Chris De Leon, Michela Burns, Vivian Lin, and Haoliang Jiang
Berkeley, California — Is it even possible for non-professional traders to consistently profit from the highly volatile Bitcoin market? This Fall, a group of UC Berkeley students partnered with AnChain.AI, a blockchain security company that specializes in AI-powered platforms, to create a product called BTC Predictor. BTC Predictor is a dashboard that features a real-time Bitcoin exchange rate predictor, day-trading signal gauge, and a Twitter sentiment chart that empowers day-traders to make more reliable investment decisions while minimizing their risks.
“Cryptocurrencies have historically been characterized by great volatility, making it a risky bet for most investors. BTC Predictor brings the power of data and predictive analytics into the equation, making the investment in digital assets less scary.”
— Francesco Piccoli, AnChain.AI Product Manager
BTC Predictor is capable of predicting Bitcoin’s exchange rate in the next minute to an accurate degree and in real time with little delay. As far as we know, there is no similar software that can make such predictions on a minutely cycle. The underlying model accounts for human irrationality by performing sentiment analysis on recent Twitter data and is also capable of reading multiple technical indicators at a time. This allows it to capture market trends that would be humanly impossible to analyze, thus making the tool ideal for investors of any experience level.
The Twitter tool examines tweets containing the word “bitcoin” that were posted on Twitter in the past minute. It then uses an AI technique known as sentiment analysis to analyze a tweet’s polarity (how positive or negative the text is) and subjectivity (how factual or opinionated the text is). You no longer have to waste your time scouring through #bitcoin tweets to extract useful information, it’s already done for you! You can simply observe the charts to know how people around the world feel about Bitcoin at this moment.
The technical analysis tool takes the guesswork out of the Bitcoin trading process. It provides users with a real-time trading signal in the form of a gauge that ranges from strong sell to strong buy. The tool was created using 12 trading strategies: 10 EMA crossover strategies and 2 Ichimoku Cloud-based strategies. Each of these 12 strategies outputs a buy or sell signal, and the average trading signal is displayed on the dashboard. You can use the signal to support your day-trading decisions!

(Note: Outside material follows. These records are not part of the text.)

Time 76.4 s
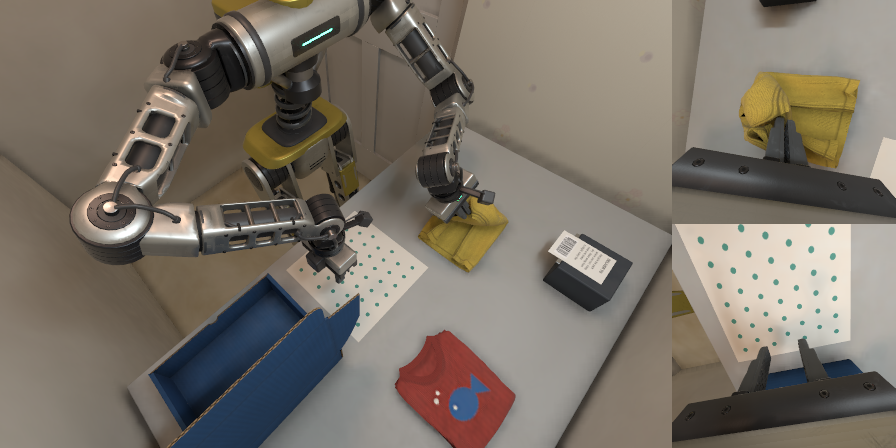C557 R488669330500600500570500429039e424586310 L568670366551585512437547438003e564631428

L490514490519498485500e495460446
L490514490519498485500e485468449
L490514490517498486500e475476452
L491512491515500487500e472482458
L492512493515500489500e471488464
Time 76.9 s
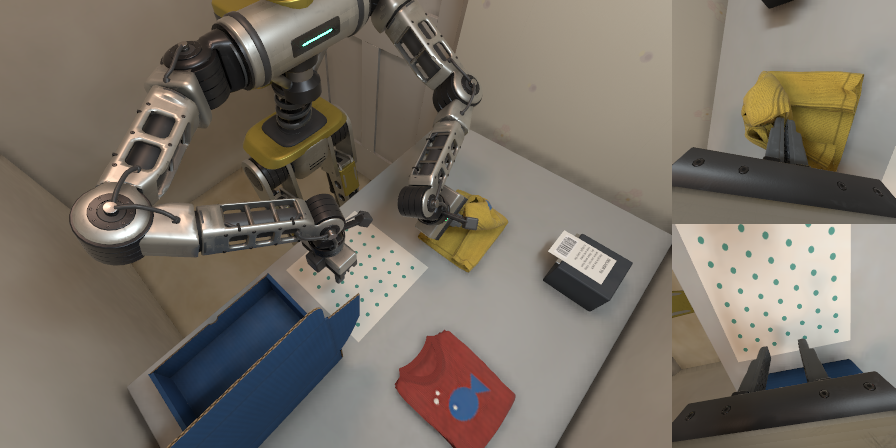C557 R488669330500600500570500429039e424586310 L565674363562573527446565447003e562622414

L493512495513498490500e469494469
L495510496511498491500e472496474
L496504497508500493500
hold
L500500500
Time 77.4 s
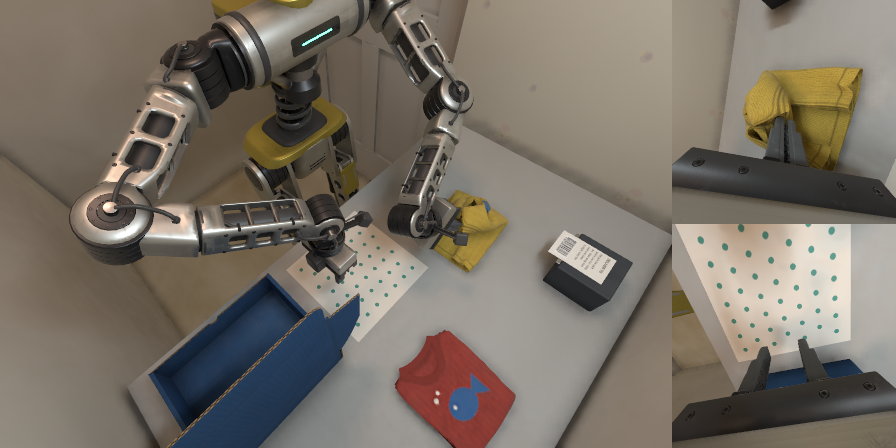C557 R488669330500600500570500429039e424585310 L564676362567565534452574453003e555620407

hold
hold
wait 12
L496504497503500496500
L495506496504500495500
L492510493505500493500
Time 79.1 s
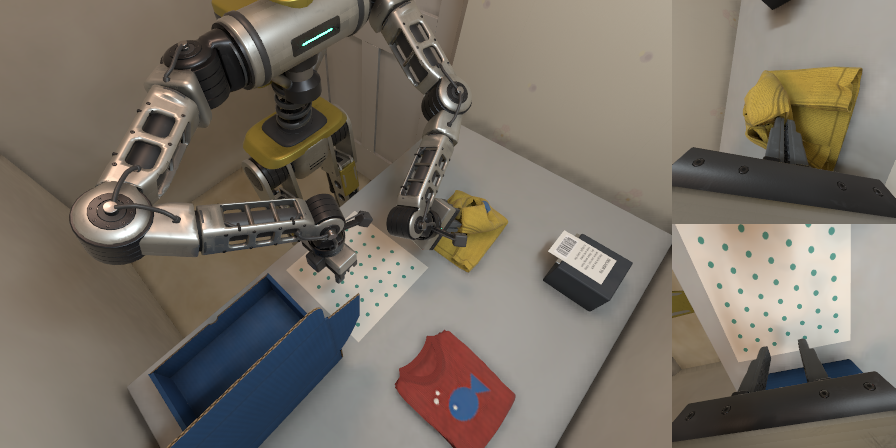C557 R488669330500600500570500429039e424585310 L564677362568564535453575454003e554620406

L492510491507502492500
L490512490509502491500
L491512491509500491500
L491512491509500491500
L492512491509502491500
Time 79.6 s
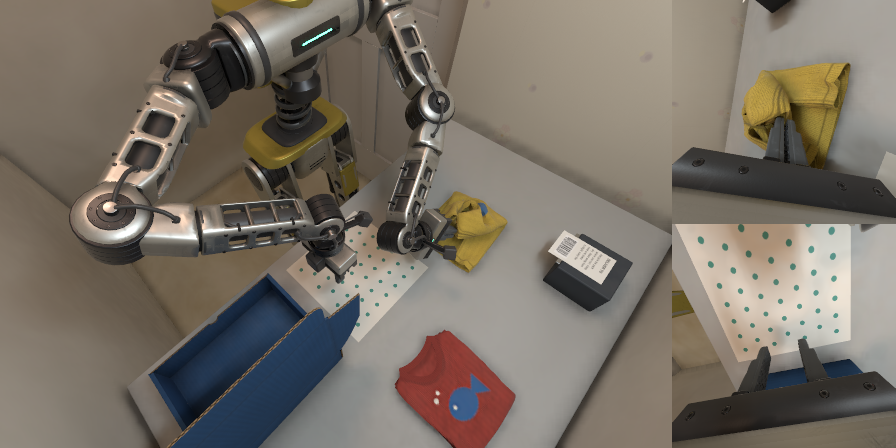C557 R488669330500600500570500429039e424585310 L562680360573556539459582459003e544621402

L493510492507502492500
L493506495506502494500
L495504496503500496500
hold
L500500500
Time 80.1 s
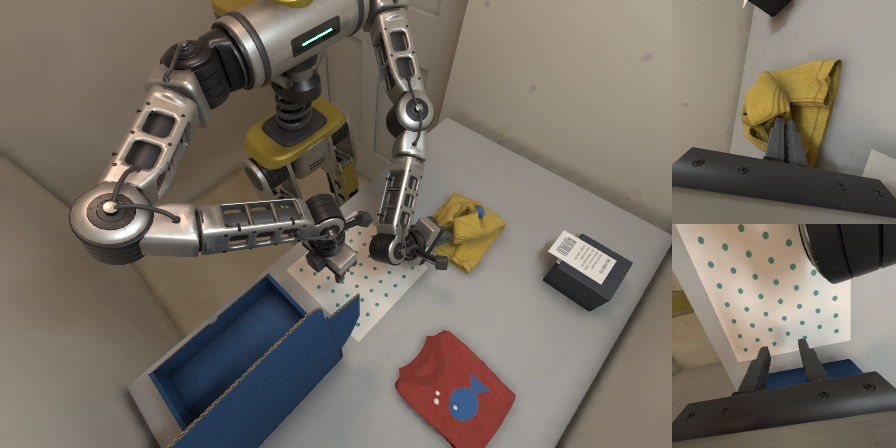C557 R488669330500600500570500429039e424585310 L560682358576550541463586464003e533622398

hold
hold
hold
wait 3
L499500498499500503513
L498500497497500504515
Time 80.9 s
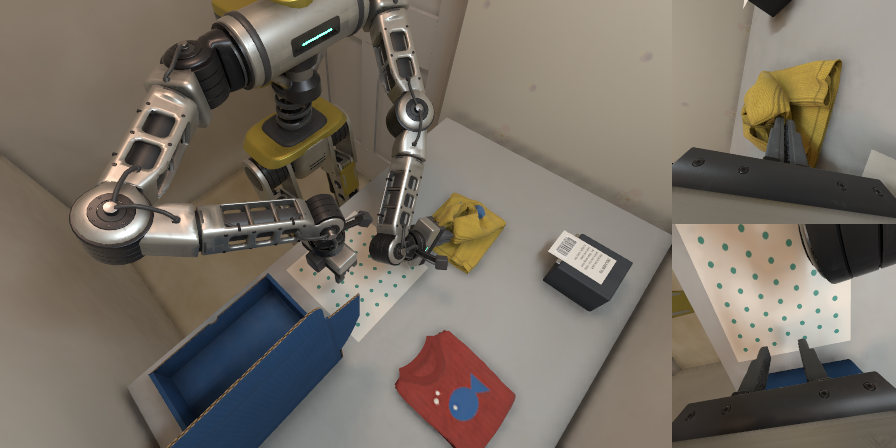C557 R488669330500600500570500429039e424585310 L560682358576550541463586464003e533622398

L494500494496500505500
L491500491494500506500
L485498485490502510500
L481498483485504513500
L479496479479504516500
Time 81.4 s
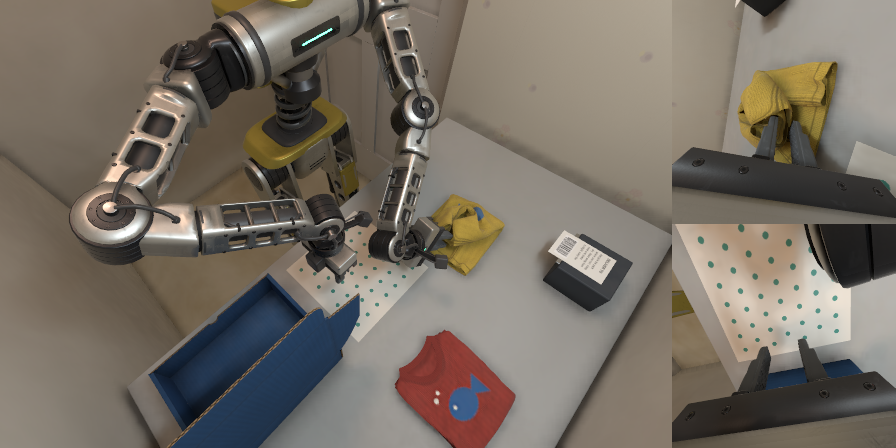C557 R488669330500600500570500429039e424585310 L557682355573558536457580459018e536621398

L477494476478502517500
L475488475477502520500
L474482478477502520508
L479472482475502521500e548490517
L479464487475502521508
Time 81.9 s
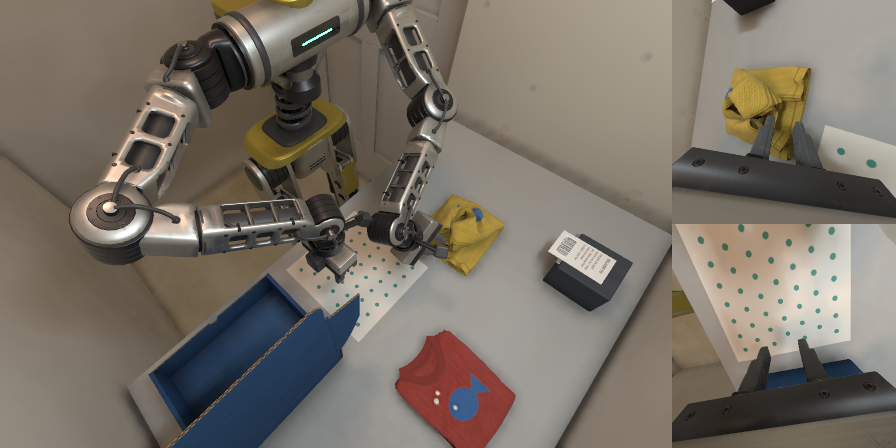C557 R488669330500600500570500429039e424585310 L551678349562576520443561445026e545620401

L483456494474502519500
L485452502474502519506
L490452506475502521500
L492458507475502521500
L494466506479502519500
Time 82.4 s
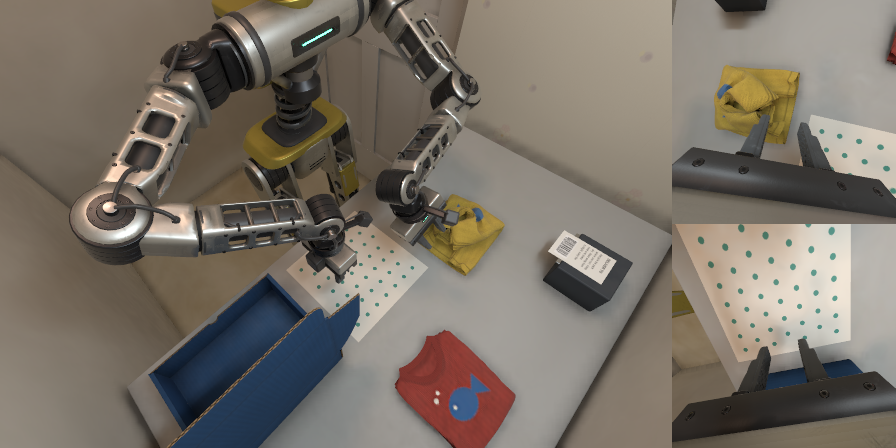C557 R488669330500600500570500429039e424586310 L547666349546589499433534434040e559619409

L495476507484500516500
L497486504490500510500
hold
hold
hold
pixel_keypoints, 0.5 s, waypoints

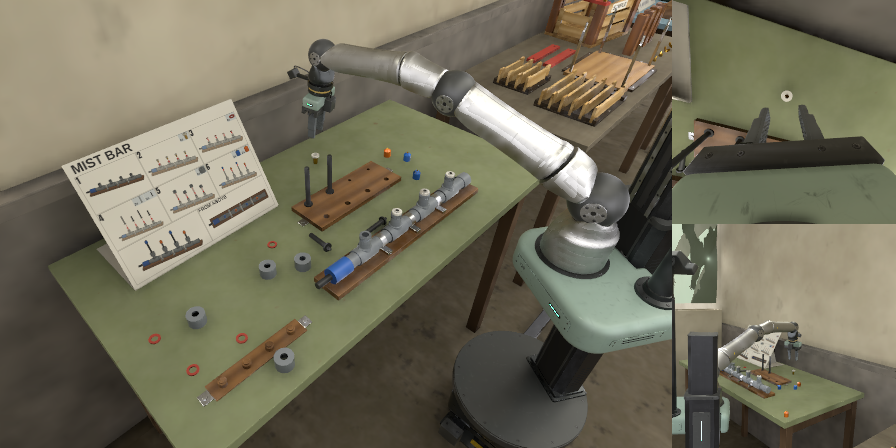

Ever since its release, Bitcoin has become one of the biggest players in the cryptocurrency market. Many people have attempted to predict Bitcoin exchange behavior, but it has proven to be a difficult task. One reason for this is Bitcoin’s extreme volatility. As Figure 1 displays, Bitcoin’s exchange rate fluctuates wildly in comparison to traditional financial assets such as gold and stock indices. Subsequently, it is difficult to model the exchange rate of Bitcoin using simple regression models, as they fail to capture such variance. Additionally, unlike the equity market where companies’ performance metrics are the mainstay of investor confidence, market sentiment plays a major role in influencing the behavior of the cryptocurrency market. Analyzing this feature adds another layer of difficulty to the already complicated prediction problem.
While there are several well-known models that have attempted to make Bitcoin exchange rate predictions, many of them hinge on flawed comparisons and assumptions. BTC Predictor avoids such pitfalls by retraining the underlying model with new data every 5 – 10 minutes. As a result, the model can anticipate shocks to the market and its predictions will not degrade over time as it constantly learns emerging market trends and sentiments. This makes BTC Predictor a reliable tool to boost your trading game and make smarter investing decisions.
About the Team
The team consists of Chris De Leon (Computer Science), Michela Burns (Data Science), Vivian Lin (Data Science/Economics), and Haoliang Jiang (Data Science/Economics). Chris has past research and internship experience in Machine Learning and AI, and he was responsible for designing various aspects of the backend model. With previous projects and internships in machine learning and data analytics, Michela Burns worked on the project’s web scraping and dashboard. Vivian has a background in economics and years of stock trading experience. This motivated her to implement the project’s technical analysis tool and provide insights into the financial aspect of the project.
This content and any tools or model referenced is not financial advice and it is not a recommendation to buy or sell any cryptocurrency or engage in any trading or other activities. You must not rely on this content for any financial decisions. Acquiring, trading, and otherwise transacting with cryptocurrency involves significant risks. We strongly advise readers to conduct their own independent research before engaging in any such activities.